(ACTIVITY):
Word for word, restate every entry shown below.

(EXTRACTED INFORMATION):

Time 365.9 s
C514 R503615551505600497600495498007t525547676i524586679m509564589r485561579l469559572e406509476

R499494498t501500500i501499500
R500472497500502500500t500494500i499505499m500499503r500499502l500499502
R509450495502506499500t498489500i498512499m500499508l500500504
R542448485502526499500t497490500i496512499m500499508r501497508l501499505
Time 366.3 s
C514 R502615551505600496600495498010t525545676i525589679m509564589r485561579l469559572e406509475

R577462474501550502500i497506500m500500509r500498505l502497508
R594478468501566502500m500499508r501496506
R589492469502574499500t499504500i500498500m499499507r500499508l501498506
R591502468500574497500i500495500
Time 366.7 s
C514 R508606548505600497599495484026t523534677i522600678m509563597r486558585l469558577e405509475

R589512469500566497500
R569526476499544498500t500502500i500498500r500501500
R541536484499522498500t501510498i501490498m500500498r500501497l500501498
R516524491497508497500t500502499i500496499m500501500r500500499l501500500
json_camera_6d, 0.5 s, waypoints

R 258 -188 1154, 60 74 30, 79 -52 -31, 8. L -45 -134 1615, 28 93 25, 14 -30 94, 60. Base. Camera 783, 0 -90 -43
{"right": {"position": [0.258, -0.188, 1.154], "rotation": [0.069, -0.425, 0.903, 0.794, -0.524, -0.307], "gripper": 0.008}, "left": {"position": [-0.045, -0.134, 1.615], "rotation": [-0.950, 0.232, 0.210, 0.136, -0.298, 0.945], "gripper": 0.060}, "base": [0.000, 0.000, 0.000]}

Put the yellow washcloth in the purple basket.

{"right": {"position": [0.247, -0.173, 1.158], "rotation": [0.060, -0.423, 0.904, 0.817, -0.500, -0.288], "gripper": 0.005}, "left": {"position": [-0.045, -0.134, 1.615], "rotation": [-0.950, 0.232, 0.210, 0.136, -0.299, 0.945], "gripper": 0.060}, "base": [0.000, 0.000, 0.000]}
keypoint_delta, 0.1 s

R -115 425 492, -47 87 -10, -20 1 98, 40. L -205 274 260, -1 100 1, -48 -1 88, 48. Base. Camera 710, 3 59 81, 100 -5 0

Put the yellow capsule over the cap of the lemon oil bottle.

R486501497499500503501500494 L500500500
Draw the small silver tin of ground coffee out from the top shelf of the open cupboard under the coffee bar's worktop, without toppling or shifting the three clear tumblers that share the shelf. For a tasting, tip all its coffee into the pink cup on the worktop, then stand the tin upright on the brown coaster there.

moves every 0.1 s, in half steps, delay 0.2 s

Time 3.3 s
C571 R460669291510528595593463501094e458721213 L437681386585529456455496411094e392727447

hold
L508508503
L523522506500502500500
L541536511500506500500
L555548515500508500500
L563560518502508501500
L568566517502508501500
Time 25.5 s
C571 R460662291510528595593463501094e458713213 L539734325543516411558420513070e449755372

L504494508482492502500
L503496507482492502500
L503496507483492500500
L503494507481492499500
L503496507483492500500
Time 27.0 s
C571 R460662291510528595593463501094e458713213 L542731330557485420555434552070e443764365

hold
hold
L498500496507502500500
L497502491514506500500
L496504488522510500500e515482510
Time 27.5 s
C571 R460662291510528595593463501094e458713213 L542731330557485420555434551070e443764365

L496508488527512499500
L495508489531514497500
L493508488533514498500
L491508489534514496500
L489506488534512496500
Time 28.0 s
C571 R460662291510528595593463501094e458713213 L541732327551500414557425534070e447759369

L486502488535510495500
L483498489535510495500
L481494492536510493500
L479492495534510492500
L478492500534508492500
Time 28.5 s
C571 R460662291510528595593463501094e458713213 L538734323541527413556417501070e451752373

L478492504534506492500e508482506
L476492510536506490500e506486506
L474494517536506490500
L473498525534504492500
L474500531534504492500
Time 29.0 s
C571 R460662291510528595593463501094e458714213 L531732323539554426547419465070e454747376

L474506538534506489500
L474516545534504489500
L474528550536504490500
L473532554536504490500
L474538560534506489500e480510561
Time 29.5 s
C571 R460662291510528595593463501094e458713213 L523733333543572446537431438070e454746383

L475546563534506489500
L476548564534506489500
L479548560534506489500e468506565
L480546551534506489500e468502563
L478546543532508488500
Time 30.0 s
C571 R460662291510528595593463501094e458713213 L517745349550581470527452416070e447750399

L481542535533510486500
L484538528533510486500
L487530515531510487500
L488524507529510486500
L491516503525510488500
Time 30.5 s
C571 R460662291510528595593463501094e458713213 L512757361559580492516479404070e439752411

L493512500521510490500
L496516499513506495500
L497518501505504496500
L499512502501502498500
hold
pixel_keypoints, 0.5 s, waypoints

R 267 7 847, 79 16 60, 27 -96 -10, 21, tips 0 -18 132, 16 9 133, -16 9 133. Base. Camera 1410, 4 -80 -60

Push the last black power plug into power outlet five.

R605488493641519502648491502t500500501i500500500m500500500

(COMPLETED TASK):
Time 365.9 s
C514 R503615551505600497600495498007t525547676i524586679m509564589r485561579l469559572e406509476

R499494498t501500500i501499500
R500472497500502500500t500494500i499505499m500499503r500499502l500499502
R509450495502506499500t498489500i498512499m500499508l500500504
R542448485502526499500t497490500i496512499m500499508r501497508l501499505
Time 366.3 s
C514 R502615551505600496600495498010t525545676i525589679m509564589r485561579l469559572e406509475

R577462474501550502500i497506500m500500509r500498505l502497508
R594478468501566502500m500499508r501496506
R589492469502574499500t499504500i500498500m499499507r500499508l501498506
R591502468500574497500i500495500
Time 366.7 s
C514 R508606548505600497599495484026t523534677i522600678m509563597r486558585l469558577e405509475

R589512469500566497500
R569526476499544498500t500502500i500498500r500501500
R541536484499522498500t501510498i501490498m500500498r500501497l500501498
R516524491497508497500t500502499i500496499m500501500r500500499l501500500
json_camera_6d, 0.5 s, waypoints

R 258 -188 1154, 60 74 30, 79 -52 -31, 8. L -45 -134 1615, 28 93 25, 14 -30 94, 60. Base. Camera 783, 0 -90 -43
{"right": {"position": [0.258, -0.188, 1.154], "rotation": [0.069, -0.425, 0.903, 0.794, -0.524, -0.307], "gripper": 0.008}, "left": {"position": [-0.045, -0.134, 1.615], "rotation": [-0.950, 0.232, 0.210, 0.136, -0.298, 0.945], "gripper": 0.060}, "base": [0.000, 0.000, 0.000]}

Put the yellow washcloth in the purple basket.

{"right": {"position": [0.247, -0.173, 1.158], "rotation": [0.060, -0.423, 0.904, 0.817, -0.500, -0.288], "gripper": 0.005}, "left": {"position": [-0.045, -0.134, 1.615], "rotation": [-0.950, 0.232, 0.210, 0.136, -0.299, 0.945], "gripper": 0.060}, "base": [0.000, 0.000, 0.000]}
keypoint_delta, 0.1 s

R -115 425 492, -47 87 -10, -20 1 98, 40. L -205 274 260, -1 100 1, -48 -1 88, 48. Base. Camera 710, 3 59 81, 100 -5 0

Put the yellow capsule over the cap of the lemon oil bottle.

R486501497499500503501500494 L500500500
Draw the small silver tin of ground coffee out from the top shelf of the open cupboard under the coffee bar's worktop, without toppling or shifting the three clear tumblers that share the shelf. For a tasting, tip all its coffee into the pink cup on the worktop, then stand the tin upright on the brown coaster there.

moves every 0.1 s, in half steps, delay 0.2 s

Time 3.3 s
C571 R460669291510528595593463501094e458721213 L437681386585529456455496411094e392727447

hold
L508508503
L523522506500502500500
L541536511500506500500
L555548515500508500500
L563560518502508501500
L568566517502508501500
Time 25.5 s
C571 R460662291510528595593463501094e458713213 L539734325543516411558420513070e449755372

L504494508482492502500
L503496507482492502500
L503496507483492500500
L503494507481492499500
L503496507483492500500
Time 27.0 s
C571 R460662291510528595593463501094e458713213 L542731330557485420555434552070e443764365

hold
hold
L498500496507502500500
L497502491514506500500
L496504488522510500500e515482510
Time 27.5 s
C571 R460662291510528595593463501094e458713213 L542731330557485420555434551070e443764365

L496508488527512499500
L495508489531514497500
L493508488533514498500
L491508489534514496500
L489506488534512496500
Time 28.0 s
C571 R460662291510528595593463501094e458713213 L541732327551500414557425534070e447759369

L486502488535510495500
L483498489535510495500
L481494492536510493500
L479492495534510492500
L478492500534508492500
Time 28.5 s
C571 R460662291510528595593463501094e458713213 L538734323541527413556417501070e451752373

L478492504534506492500e508482506
L476492510536506490500e506486506
L474494517536506490500
L473498525534504492500
L474500531534504492500
Time 29.0 s
C571 R460662291510528595593463501094e458714213 L531732323539554426547419465070e454747376

L474506538534506489500
L474516545534504489500
L474528550536504490500
L473532554536504490500
L474538560534506489500e480510561
Time 29.5 s
C571 R460662291510528595593463501094e458713213 L523733333543572446537431438070e454746383

L475546563534506489500
L476548564534506489500
L479548560534506489500e468506565
L480546551534506489500e468502563
L478546543532508488500
Time 30.0 s
C571 R460662291510528595593463501094e458713213 L517745349550581470527452416070e447750399

L481542535533510486500
L484538528533510486500
L487530515531510487500
L488524507529510486500
L491516503525510488500
Time 30.5 s
C571 R460662291510528595593463501094e458713213 L512757361559580492516479404070e439752411

L493512500521510490500
L496516499513506495500
L497518501505504496500
L499512502501502498500
hold
pixel_keypoints, 0.5 s, waypoints

R 267 7 847, 79 16 60, 27 -96 -10, 21, tips 0 -18 132, 16 9 133, -16 9 133. Base. Camera 1410, 4 -80 -60

Push the last black power plug into power outlet five.

R605488493641519502648491502t500500501i500500500m500500500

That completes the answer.